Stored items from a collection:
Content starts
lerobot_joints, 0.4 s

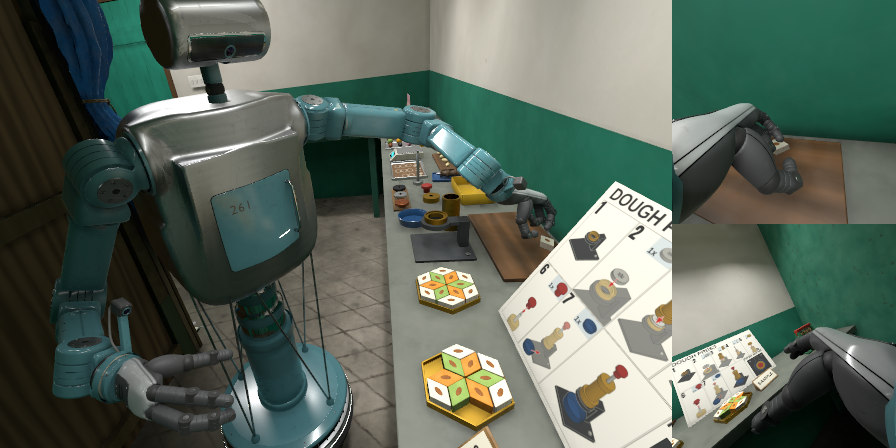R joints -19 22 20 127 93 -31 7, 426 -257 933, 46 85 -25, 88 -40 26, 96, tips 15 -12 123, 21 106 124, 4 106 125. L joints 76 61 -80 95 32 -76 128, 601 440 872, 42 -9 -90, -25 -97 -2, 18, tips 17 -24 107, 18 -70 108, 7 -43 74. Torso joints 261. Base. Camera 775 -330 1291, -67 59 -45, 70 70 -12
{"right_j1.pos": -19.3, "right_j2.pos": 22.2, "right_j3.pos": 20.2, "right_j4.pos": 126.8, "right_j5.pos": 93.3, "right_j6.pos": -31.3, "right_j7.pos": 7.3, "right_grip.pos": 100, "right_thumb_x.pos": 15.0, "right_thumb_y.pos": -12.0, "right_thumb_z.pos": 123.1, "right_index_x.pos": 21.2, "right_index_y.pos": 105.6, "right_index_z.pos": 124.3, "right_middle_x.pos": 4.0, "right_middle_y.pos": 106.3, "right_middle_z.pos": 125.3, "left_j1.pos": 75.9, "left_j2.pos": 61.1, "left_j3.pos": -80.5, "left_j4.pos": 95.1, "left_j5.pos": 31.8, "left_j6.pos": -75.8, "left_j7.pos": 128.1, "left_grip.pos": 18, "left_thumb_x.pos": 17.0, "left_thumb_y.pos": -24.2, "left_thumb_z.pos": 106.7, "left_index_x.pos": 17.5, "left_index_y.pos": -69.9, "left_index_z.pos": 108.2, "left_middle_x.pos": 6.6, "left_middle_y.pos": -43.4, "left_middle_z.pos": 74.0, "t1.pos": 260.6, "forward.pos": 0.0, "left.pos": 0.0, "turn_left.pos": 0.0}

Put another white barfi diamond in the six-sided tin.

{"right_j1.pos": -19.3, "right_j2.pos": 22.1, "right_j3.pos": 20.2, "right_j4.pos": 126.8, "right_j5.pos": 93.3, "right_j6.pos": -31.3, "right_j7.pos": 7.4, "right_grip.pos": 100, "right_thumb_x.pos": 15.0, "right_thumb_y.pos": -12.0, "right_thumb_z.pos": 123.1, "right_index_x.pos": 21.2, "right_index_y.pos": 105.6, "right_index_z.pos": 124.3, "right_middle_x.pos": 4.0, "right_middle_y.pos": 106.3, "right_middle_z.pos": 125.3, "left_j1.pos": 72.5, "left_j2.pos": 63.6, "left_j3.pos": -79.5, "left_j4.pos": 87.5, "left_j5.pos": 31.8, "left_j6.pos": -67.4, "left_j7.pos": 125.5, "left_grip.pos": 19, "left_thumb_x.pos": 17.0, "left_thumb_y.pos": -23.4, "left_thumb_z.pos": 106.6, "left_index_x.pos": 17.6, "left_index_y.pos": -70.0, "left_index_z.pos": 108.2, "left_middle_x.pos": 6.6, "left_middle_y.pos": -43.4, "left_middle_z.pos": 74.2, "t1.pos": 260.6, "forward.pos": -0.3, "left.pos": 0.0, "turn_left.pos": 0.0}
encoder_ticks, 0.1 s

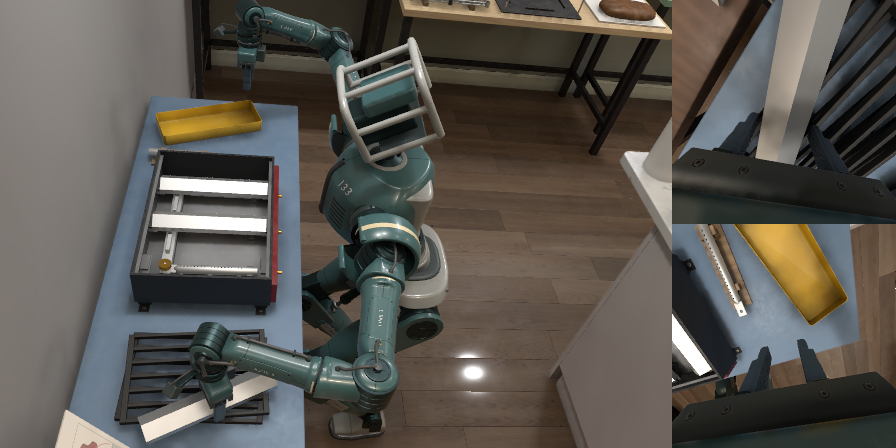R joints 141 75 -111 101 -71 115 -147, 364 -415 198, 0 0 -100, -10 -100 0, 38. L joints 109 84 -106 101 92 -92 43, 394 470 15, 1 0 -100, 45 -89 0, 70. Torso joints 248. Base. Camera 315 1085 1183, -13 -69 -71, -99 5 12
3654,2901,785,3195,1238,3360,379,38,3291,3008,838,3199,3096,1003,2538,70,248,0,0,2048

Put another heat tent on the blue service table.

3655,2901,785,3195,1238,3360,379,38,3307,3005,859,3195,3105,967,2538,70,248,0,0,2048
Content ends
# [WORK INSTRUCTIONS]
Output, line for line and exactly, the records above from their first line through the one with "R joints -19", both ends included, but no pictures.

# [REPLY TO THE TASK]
lerobot_joints, 0.4 s

R joints -19 22 20 127 93 -31 7, 426 -257 933, 46 85 -25, 88 -40 26, 96, tips 15 -12 123, 21 106 124, 4 106 125. L joints 76 61 -80 95 32 -76 128, 601 440 872, 42 -9 -90, -25 -97 -2, 18, tips 17 -24 107, 18 -70 108, 7 -43 74. Torso joints 261. Base. Camera 775 -330 1291, -67 59 -45, 70 70 -12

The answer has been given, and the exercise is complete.